Barley, wheat, maize, bajra, jowar, paddy, dube, dichanthium, moong, patlo,
khas are members of the same clan. Other examples of monocot are palm, dates,
reed, bamboo, onion, garlic etc.
Many thousands of species of dicotyledon plants are found.
There are many clans under them and each clan has many tree plants.
Utility
Aphrodisiac plants are useful to humans in many forms. Some
cultivated plants are cereals to eat, some pulses, some fruits and some
vegetable vegetables. Some plants provide sugar to us, while others give us
drinks, coffee, tea, fruit limes. Some make grapes, oranges, mahua, malt etc.

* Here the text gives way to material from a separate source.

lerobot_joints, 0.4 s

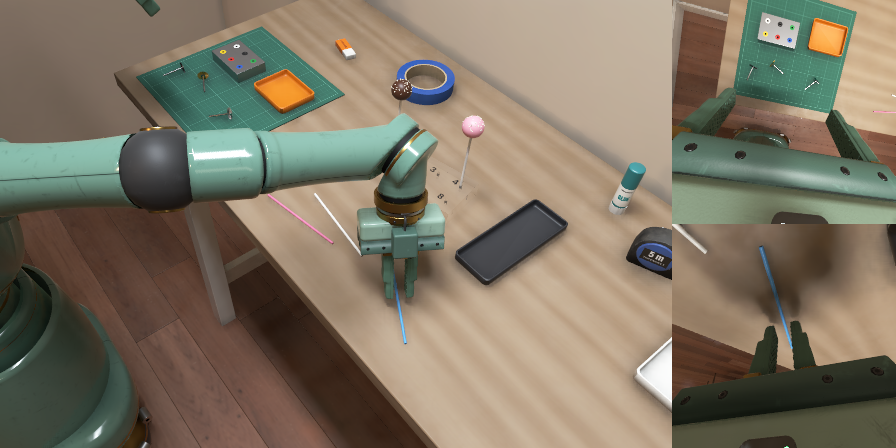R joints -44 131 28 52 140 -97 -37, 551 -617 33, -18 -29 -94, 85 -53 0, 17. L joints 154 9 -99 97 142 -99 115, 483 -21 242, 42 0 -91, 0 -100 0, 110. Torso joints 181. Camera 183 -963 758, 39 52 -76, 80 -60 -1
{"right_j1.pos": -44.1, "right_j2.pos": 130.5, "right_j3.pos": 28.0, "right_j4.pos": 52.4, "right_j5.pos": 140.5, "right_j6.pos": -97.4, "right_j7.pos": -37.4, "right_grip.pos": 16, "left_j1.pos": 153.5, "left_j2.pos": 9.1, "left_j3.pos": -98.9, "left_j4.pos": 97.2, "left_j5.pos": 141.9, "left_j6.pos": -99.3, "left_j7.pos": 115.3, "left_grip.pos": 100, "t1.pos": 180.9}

for making wines. Cotton, jute, serpagandha for medicines, cinchona,
eucalyptus, bhringraj, tulsi, gulbanfasa, amla etc. for textiles. Timber is
obtained from teak, sal and rosewood, colors from indigo, tesu etc. and rubber
heavia, artocarpus etc. from trees. The bifurcation of the botanical world is a
very broad and useful subclass. It grows abundantly in every part of the earth.